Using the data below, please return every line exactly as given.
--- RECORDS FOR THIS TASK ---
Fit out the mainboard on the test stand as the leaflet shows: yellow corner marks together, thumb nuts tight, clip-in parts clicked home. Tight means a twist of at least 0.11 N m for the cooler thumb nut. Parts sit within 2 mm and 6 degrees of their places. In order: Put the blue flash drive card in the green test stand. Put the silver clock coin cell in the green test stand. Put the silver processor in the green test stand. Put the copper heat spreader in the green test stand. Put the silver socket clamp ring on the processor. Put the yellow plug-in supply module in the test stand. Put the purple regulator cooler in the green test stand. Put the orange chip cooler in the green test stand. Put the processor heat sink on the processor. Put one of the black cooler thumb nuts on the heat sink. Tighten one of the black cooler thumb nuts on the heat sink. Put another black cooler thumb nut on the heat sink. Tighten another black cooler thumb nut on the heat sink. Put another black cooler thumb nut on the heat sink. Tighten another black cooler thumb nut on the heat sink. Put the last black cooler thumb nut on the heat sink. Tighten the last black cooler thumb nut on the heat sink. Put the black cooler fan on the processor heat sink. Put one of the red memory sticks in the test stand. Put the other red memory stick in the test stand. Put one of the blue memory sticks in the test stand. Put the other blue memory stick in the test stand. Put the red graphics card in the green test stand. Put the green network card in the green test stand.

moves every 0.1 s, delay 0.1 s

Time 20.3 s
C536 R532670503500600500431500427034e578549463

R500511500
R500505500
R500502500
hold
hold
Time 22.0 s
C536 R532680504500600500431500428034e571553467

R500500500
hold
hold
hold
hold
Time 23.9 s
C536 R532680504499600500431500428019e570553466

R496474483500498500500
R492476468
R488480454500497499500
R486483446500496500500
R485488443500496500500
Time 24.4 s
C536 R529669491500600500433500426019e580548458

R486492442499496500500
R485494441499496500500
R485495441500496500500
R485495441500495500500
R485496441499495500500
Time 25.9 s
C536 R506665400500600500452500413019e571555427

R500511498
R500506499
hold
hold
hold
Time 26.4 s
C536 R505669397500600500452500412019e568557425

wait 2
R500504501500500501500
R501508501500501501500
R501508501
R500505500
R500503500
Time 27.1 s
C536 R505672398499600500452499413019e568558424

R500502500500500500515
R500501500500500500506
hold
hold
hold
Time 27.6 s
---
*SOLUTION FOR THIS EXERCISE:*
Fit out the mainboard on the test stand as the leaflet shows: yellow corner marks together, thumb nuts tight, clip-in parts clicked home. Tight means a twist of at least 0.11 N m for the cooler thumb nut. Parts sit within 2 mm and 6 degrees of their places. In order: Put the blue flash drive card in the green test stand. Put the silver clock coin cell in the green test stand. Put the silver processor in the green test stand. Put the copper heat spreader in the green test stand. Put the silver socket clamp ring on the processor. Put the yellow plug-in supply module in the test stand. Put the purple regulator cooler in the green test stand. Put the orange chip cooler in the green test stand. Put the processor heat sink on the processor. Put one of the black cooler thumb nuts on the heat sink. Tighten one of the black cooler thumb nuts on the heat sink. Put another black cooler thumb nut on the heat sink. Tighten another black cooler thumb nut on the heat sink. Put another black cooler thumb nut on the heat sink. Tighten another black cooler thumb nut on the heat sink. Put the last black cooler thumb nut on the heat sink. Tighten the last black cooler thumb nut on the heat sink. Put the black cooler fan on the processor heat sink. Put one of the red memory sticks in the test stand. Put the other red memory stick in the test stand. Put one of the blue memory sticks in the test stand. Put the other blue memory stick in the test stand. Put the red graphics card in the green test stand. Put the green network card in the green test stand.

moves every 0.1 s, delay 0.1 s

Time 20.3 s
C536 R532670503500600500431500427034e578549463

R500511500
R500505500
R500502500
hold
hold
Time 22.0 s
C536 R532680504500600500431500428034e571553467

R500500500
hold
hold
hold
hold
Time 23.9 s
C536 R532680504499600500431500428019e570553466

R496474483500498500500
R492476468
R488480454500497499500
R486483446500496500500
R485488443500496500500
Time 24.4 s
C536 R529669491500600500433500426019e580548458

R486492442499496500500
R485494441499496500500
R485495441500496500500
R485495441500495500500
R485496441499495500500
Time 25.9 s
C536 R506665400500600500452500413019e571555427

R500511498
R500506499
hold
hold
hold
Time 26.4 s
C536 R505669397500600500452500412019e568557425

wait 2
R500504501500500501500
R501508501500501501500
R501508501
R500505500
R500503500
Time 27.1 s
C536 R505672398499600500452499413019e568558424

R500502500500500500515
R500501500500500500506
hold
hold
hold
Time 27.6 s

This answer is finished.